Thermoelectric nanocomposite carbon nanotube conductive polymer polyaniline

Introduction

Thermoelectric materials could be used to convert waste heat to electrical energy and vice versa; this process can provide ample benefits for producing a clean energy source without using any fossil fuel.^1,2 This alternative energy source could potentially satisfy the high demand for manufacturing electronic devices which are wireless, portable, embedded, implantable, and self-powered. By using a flexible thermoelectric, better contact between the thermoelectric and surfaces brings about less thermal interface resistance, which would increase the temperature differential across the thermoelectric.

In order to estimate the materials thermoelectric energy conversion efficiency, the following dimensionless equation is used^3,4

Z T = S^{2} σ \frac{T}{Κ}

(1)

where S, σ, T, and K stand for the Seebeck coefficient (μV/K), electrical conductivity (S/cm), absolute temperature (K), and total thermal conductivity (μWm⁻¹K⁻¹), respectively.^3,4 The power factor has become an alternative way to evaluate the efficiency of thermoelectric materials too.^5,6 The power factor (PF) can be demonstrated by the following equation⁷

P F = S^{2} σ

(2)

where S and σ stand for the Seebeck coefficient (μV/K) and electrical conductivity (S/cm), respectively. Thermoelectric materials get high ZT as a result of high S, high σ, and low K. Nevertheless, improving ZT or PF is challenging because of the conflicting relationship between S and σ.^8-12 Several methods have been tried in order to overcome this conflicting relationship such as using organic solvents or acids as a post-treatment,^13,14 introducing nanoparticles such as carbon nanotubes and graphene nanosheets in the polymer matrix as well as carbon nanotube/poly(vinylidene fluoride),^15-17 manufacturing inorganic–organic nanocomposites as tellurium-polyethylene dioxin thiophene:polystyrene sulfonate (PEDOT:PSS),^18,19 Bi₂Te₃ -polypyrrole, Cu-doped Bi₂Se₃ nanoplate and polyvinylidene fluoride, and so on.

Manufacturing nanocomposites is a simple and promising method to optimize the conflicting thermoelectric parameters in order to enhance the transport features in thermoelectric materials by applying multi-improved phonon-scattering models.^20-25 The Seebeck coefficient has been enhanced in many nanocomposites due to the energy-filtering effect, but at the cost of significant drop in their electrical conductivity due to excessive high-energy barriers.
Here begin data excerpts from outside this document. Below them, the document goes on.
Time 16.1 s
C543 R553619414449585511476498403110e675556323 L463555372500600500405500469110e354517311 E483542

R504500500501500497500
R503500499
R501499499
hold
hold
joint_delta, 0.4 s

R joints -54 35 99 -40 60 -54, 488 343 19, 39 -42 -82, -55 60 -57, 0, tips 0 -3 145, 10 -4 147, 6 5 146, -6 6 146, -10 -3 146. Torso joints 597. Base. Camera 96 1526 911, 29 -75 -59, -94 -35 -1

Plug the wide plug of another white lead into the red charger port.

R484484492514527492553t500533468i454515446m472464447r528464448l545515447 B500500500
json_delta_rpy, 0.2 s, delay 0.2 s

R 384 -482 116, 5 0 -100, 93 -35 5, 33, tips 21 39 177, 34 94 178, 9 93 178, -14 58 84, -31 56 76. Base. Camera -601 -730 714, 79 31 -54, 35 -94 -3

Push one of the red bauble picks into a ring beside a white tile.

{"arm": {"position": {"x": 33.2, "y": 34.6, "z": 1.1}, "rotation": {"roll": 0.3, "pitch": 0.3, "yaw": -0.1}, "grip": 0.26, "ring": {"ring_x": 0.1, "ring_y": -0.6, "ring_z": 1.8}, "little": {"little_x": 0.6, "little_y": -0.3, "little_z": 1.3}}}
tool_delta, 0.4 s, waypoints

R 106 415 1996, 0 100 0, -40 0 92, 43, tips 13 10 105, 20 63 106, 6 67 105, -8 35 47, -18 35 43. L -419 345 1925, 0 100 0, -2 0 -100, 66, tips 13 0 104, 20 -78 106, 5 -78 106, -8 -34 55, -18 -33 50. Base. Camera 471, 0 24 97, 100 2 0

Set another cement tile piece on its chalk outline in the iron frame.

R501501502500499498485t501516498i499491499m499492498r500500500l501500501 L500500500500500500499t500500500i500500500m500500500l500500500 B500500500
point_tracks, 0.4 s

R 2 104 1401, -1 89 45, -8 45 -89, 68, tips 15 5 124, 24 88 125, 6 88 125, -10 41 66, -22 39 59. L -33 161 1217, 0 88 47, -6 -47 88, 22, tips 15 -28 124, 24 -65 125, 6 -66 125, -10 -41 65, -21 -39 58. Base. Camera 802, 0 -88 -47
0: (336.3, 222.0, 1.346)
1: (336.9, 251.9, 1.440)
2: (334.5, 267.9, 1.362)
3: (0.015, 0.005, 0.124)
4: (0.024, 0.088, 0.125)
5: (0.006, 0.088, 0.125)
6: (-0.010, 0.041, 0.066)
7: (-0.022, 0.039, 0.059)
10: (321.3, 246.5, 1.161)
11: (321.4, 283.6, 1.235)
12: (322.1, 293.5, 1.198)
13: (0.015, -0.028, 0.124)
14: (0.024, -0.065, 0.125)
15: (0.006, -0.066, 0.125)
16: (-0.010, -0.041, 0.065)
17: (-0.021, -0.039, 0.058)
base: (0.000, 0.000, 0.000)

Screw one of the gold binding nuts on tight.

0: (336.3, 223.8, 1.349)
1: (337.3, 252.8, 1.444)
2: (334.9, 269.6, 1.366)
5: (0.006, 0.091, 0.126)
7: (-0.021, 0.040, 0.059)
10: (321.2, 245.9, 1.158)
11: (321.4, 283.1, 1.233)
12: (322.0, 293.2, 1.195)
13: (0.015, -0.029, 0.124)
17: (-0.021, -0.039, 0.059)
Therefore, optimizing energy barriers should be seriously considered in manufacturing nanocomposites. In this study, with this goal in mind, carbon nanotubes (CNT) were incorporated in polyaniline (PANI/CNT)–forming nanocomposites, and highly flexible polyester coated with these nanocomposites have been prepared to obtain optimal energy barriers and achieve high electrical conductivity as well as the Seebeck coefficient (Figure 1).

Figure 1.

Schematic of polyaniline/carbon nanotube–coated fabrics in the preparation process.

Experimental

Materials

The as-received materials used in this study are listed in Table 1.

Table 1.

Materials used for synthesizing the nanocomposite-coated fabric.

Material	Provider
Aniline	Sigma Aldrich		Double distillation
Carbon nanotubes (CNT)	Sigma Aldrich
Hydrochloric acid (HCl)	Merck
Ammonium peroxydisulfate (APS)	Sigma Aldrich
Deionized water	-
Acetone	Merck
Polyester and yarn fabric	-	Woven 30 wt% polyester fabric, 0.25 mm thickness

Synthesis of PANI/CNT nanocomposites

Polymerization

A precipitation in-situ polymerization method was adopted for synthesizing PANI/CNT nanocomposites containing various wt% of CNT (0.0, 0.5, 1.5, 2.5, 5, and 10). At first, CNT was dispersed and stirred in 1m HCl under a nitrogen atmosphere in an ice bath (0–4°C). Then, 1 ml aniline monomer was added to it and stirred for 30 min. Furthermore, 1.24 g APS was added to 50 ml 1m HCl for a 30-min duration to dissolve completely. Finally, the APS/HCl solution was slowly added to CNT/HCl/aniline mixture in order to start the in-situ polymerization process (APS acts as an oxidation agent), and was stirred for 6 h constantly, and was kept at 0–4°C for 24 h to complete the in-situ polymerization process. The outcome was washed with acetone while being centrifuged for 15 min to remove the non-reactive oligomers.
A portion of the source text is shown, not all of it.